6 Reasons to Ditch the Treadmill and Take Your Run Outside
If you've been a slave to the tread so far this winter, here are a few science-backed reasons to consider heading outside.
The treadmill is often an unavoidable entity, especially in the dead of winter. (It's why we created our 30-Day Treadmill Challenge!) But as the weather warms up and running on your gym or home treadmill becomes less of a necessity, there are some clear benefits to taking your running workout outside, from stronger glutes to a happier heart. We combed through the studies and polled top experts to bring you all the ways running alfresco trumps running on the tread. (Psst: If you're brand-new to running, check out our beginner's guide to get started.)
You'll build more muscle.
Unless you're running on a self-powered treadmill like the WOODWAY Curve, outdoor running tends to be a slightly better butt-strengthener. That's because every time your foot lands in front of you on a typical treadmill, the belt brings your leg back underneath you-an action your glutes should ideally be in charge of, explains Pamela Geisel, M.S., C.S.C.S., a certified strength and conditioning specialist with the Hospital for Special Surgery's James M. Benson Sports Rehabilitation Center and Tisch Sports Performance. And, by running on hills outdoors (which yes, you can also simulate on the treadmill) you'll up the workload not just on your glutes, but all throughout your legs as well as in your core.
You'll burn more calories.
Running outside tends to require more energy than running on a tread. "Outdoors, you are changing surfaces constantly, fighting the wind, and making quick and sudden starts and stops, which all lead to increased caloric burn," says physical therapist Michael Silverman, director of rehabilitation and wellness at Northern Westchester Hospital. In fact, to burn as many calories on the treadmill as you would outside, you need to run at a 1 percent incline, according to research published in the Journal of Sports Sciences. And while we don't recommend running in extreme temps (heatstroke and frostbite can happen to even the most experienced runners!) it is worth noting that your body burns extra calories to regulate your body temperature, he says.

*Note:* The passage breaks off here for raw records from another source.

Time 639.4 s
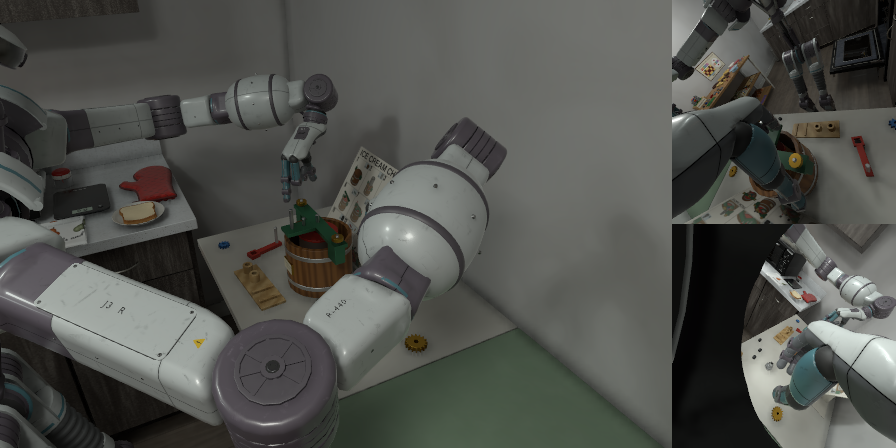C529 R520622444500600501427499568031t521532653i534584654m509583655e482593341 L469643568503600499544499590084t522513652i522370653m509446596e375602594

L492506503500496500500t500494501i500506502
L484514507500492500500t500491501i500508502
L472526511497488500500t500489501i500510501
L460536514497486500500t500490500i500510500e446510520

You'll cut your injury risk long-term.
While the softer surface provided by a treadmill does result in less impact on your bones and connective tissues, this isn't entirely a good thing, experts say. Theoretically, it could result in a lower injury risk (especially if you have less-than-perfect running form), but less impact also means that running won't stimulate quite as much bone growth, which, over time, could also result in injury, Geisel says. (Fun fact: It takes about 1/10 the force required to break a bone to trigger bone formation and growth.) Not to mention, if you have less-than-perfect running form and end up hovering too close to the console or holding on to the rails, you can also set yourself up injury, he says.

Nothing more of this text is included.